We comply with UK GDPR when processing personal data.

  • Delivery of our services
  • Legal and regulatory compliance
  • Crime prevention
  • Legitimate business purposes

Full details are set out in our Privacy Notice.

11. Continuity Arrangement

We have arrangements in place to ensure continuity of service in the event of permanent incapacity or illness.

In such circumstances, an alternate firm may be appointed to make initial contact with you and, where appropriate, agree the work to be undertaken during the period of incapacity.

By accepting our engagement, you agree that this alternate may be given access to relevant information and records held by us, solely for the purpose of maintaining continuity of service.

You will remain free to appoint an alternative adviser at that stage if you wish.

Alternate firm:
Rodliffe Accounting Limited
Level 37, 1 Canada Square, London, E14 5AA

Contact:
Stephen John Blissett ACMA

12. Communication

We may communicate via email or other electronic means. While we take reasonable precautions, electronic communication carries risks (including interception, delay or corruption), which you accept.

You are responsible for ensuring your contact details are kept up to date.

13. Conflicts of Interest

Where a conflict arises, we will take reasonable steps to manage it. If this is not possible, we may cease to act.

We may act for other clients with differing interests, subject to our confidentiality obligations.

14. Limitation of Liability

We will provide our services with reasonable care and skill.

  • Losses arising from inaccurate or incomplete information provided by you
  • Failure to act on our advice
  • Work carried out by third parties you engage directly
  • Events outside our reasonable control

Our total liability is limited as set out in the engagement letter.

15. Third Party Rights

Our advice is for your use only and may not be relied upon by third parties without our prior written consent.

No third party has rights under the Contracts (Rights of Third Parties) Act 1999.

16. Money Laundering Regulations

We are required to report suspicions of money laundering to the National Crime Agency without notifying you.

Client due diligence records are retained for at least five years after we cease to act, in accordance with legal requirements.

17. Engagement and Termination

Our engagement begins when you accept our engagement letter.

Either party may terminate the engagement with 21 days’ written notice, unless immediate termination is required.

We may terminate immediately where you fail to cooperate or where misleading information is provided.

On termination, we may charge for work completed and any reasonable handover costs.

18. Professional Obligations

We comply with the ethical and professional standards of the Chartered Institute of Management Accountants (CIMA).

You are responsible for providing accurate and complete information and for notifying us of any errors in submitted returns.

We do not undertake tax planning that breaches professional or legal standards.

19. Retention of Records

You are responsible for retaining your own records in line with HMRC requirements.

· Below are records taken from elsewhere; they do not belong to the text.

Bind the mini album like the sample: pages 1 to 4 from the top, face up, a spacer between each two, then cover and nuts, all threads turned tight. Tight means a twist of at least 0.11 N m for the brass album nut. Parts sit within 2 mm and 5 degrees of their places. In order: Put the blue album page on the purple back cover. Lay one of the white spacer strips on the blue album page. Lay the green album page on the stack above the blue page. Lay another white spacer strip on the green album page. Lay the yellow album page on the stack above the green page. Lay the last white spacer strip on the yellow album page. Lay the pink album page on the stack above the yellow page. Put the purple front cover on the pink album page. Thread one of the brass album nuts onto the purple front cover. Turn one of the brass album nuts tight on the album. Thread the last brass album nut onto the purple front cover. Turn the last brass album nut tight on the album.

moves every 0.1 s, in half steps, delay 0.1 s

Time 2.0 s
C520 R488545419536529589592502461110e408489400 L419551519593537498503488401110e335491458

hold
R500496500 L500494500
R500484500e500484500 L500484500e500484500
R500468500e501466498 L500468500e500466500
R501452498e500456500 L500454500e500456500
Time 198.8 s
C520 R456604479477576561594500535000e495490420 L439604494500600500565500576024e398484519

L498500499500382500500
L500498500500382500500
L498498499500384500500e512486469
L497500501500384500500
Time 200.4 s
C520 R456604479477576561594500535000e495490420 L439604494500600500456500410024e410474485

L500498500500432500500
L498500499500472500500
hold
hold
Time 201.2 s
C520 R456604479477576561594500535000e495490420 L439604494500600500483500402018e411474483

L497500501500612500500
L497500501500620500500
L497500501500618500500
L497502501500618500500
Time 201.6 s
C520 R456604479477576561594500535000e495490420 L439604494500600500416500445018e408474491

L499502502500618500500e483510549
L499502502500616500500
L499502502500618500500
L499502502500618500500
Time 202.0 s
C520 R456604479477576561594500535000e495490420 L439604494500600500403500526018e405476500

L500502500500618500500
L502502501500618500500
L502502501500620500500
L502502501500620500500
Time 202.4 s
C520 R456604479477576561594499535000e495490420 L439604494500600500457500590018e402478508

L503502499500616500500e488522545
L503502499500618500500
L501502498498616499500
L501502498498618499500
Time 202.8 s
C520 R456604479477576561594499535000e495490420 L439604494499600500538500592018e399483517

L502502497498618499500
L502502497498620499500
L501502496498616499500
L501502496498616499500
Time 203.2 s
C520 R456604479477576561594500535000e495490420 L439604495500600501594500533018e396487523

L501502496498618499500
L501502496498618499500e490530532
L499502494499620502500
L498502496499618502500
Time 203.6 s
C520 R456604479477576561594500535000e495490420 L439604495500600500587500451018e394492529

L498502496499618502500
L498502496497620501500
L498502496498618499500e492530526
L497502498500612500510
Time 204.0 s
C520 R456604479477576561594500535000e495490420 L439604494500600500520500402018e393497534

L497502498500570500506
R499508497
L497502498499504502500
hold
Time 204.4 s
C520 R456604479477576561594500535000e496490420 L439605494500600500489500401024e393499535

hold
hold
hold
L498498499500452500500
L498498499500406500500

We may retain or destroy documents in accordance with our retention policy (typically up to 7 years), unless otherwise required by law.

20. Intellectual Property

We retain copyright in all documents we prepare unless otherwise agreed.

21. Complaints

We aim to provide a high-quality service at all times.

If you are dissatisfied, please contact us. If unresolved, you may refer the matter to CIMA within 6 months of our response.

22. Investment Advice

We are not authorised to provide investment advice.

If required, we may introduce you to an appropriately authorised independent adviser. Any such adviser will act under their own terms and will be responsible for their own services.

23. General

If any provision of these terms is found to be invalid, the remaining provisions will remain in effect.

Where there is a conflict between these terms and the engagement letter, the engagement letter will take precedence.